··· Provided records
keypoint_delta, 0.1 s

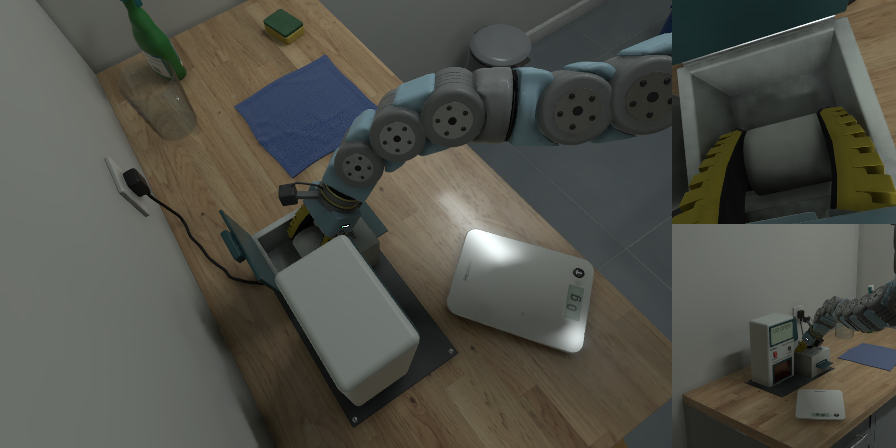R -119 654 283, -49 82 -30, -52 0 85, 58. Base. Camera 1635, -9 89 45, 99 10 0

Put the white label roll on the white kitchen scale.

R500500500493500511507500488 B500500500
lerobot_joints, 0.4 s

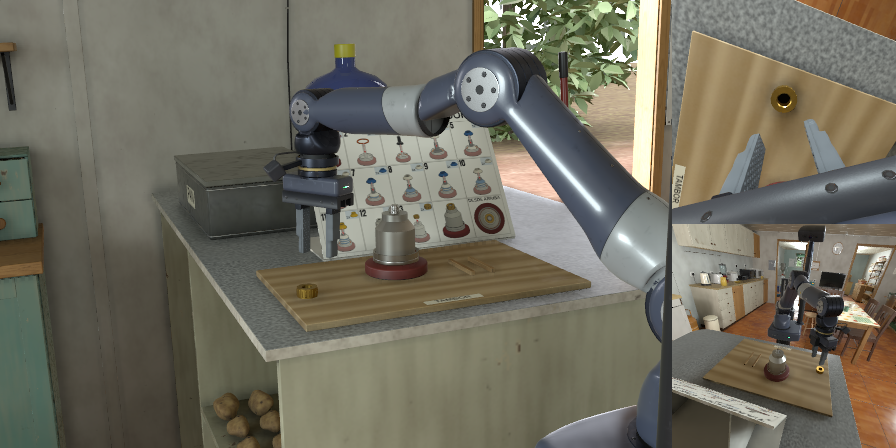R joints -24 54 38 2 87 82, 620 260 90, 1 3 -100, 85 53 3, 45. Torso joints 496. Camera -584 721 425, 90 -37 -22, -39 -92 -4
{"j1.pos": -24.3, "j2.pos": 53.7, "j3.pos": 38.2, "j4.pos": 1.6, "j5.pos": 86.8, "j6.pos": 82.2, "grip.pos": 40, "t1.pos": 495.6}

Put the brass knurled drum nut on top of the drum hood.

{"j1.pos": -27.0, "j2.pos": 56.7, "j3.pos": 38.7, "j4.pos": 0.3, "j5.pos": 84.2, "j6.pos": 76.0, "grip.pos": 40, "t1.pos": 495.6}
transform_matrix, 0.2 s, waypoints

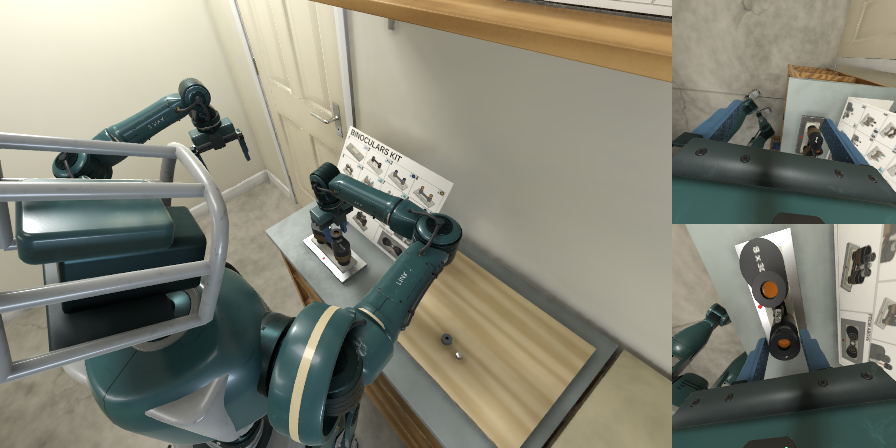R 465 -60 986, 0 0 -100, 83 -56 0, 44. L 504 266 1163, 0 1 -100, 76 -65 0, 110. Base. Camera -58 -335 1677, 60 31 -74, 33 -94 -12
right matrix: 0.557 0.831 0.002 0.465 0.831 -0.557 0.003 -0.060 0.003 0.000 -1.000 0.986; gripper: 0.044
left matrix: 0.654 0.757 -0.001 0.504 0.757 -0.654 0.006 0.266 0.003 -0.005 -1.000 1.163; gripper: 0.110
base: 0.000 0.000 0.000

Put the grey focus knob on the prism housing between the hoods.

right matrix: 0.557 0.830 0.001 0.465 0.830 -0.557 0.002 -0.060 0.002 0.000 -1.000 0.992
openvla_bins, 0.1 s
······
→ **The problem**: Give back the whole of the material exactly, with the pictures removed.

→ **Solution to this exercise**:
keypoint_delta, 0.1 s

R -119 654 283, -49 82 -30, -52 0 85, 58. Base. Camera 1635, -9 89 45, 99 10 0

Put the white label roll on the white kitchen scale.

R500500500493500511507500488 B500500500
lerobot_joints, 0.4 s

R joints -24 54 38 2 87 82, 620 260 90, 1 3 -100, 85 53 3, 45. Torso joints 496. Camera -584 721 425, 90 -37 -22, -39 -92 -4
{"j1.pos": -24.3, "j2.pos": 53.7, "j3.pos": 38.2, "j4.pos": 1.6, "j5.pos": 86.8, "j6.pos": 82.2, "grip.pos": 40, "t1.pos": 495.6}

Put the brass knurled drum nut on top of the drum hood.

{"j1.pos": -27.0, "j2.pos": 56.7, "j3.pos": 38.7, "j4.pos": 0.3, "j5.pos": 84.2, "j6.pos": 76.0, "grip.pos": 40, "t1.pos": 495.6}
transform_matrix, 0.2 s, waypoints

R 465 -60 986, 0 0 -100, 83 -56 0, 44. L 504 266 1163, 0 1 -100, 76 -65 0, 110. Base. Camera -58 -335 1677, 60 31 -74, 33 -94 -12
right matrix: 0.557 0.831 0.002 0.465 0.831 -0.557 0.003 -0.060 0.003 0.000 -1.000 0.986; gripper: 0.044
left matrix: 0.654 0.757 -0.001 0.504 0.757 -0.654 0.006 0.266 0.003 -0.005 -1.000 1.163; gripper: 0.110
base: 0.000 0.000 0.000

Put the grey focus knob on the prism housing between the hoods.

right matrix: 0.557 0.830 0.001 0.465 0.830 -0.557 0.002 -0.060 0.002 0.000 -1.000 0.992
openvla_bins, 0.1 s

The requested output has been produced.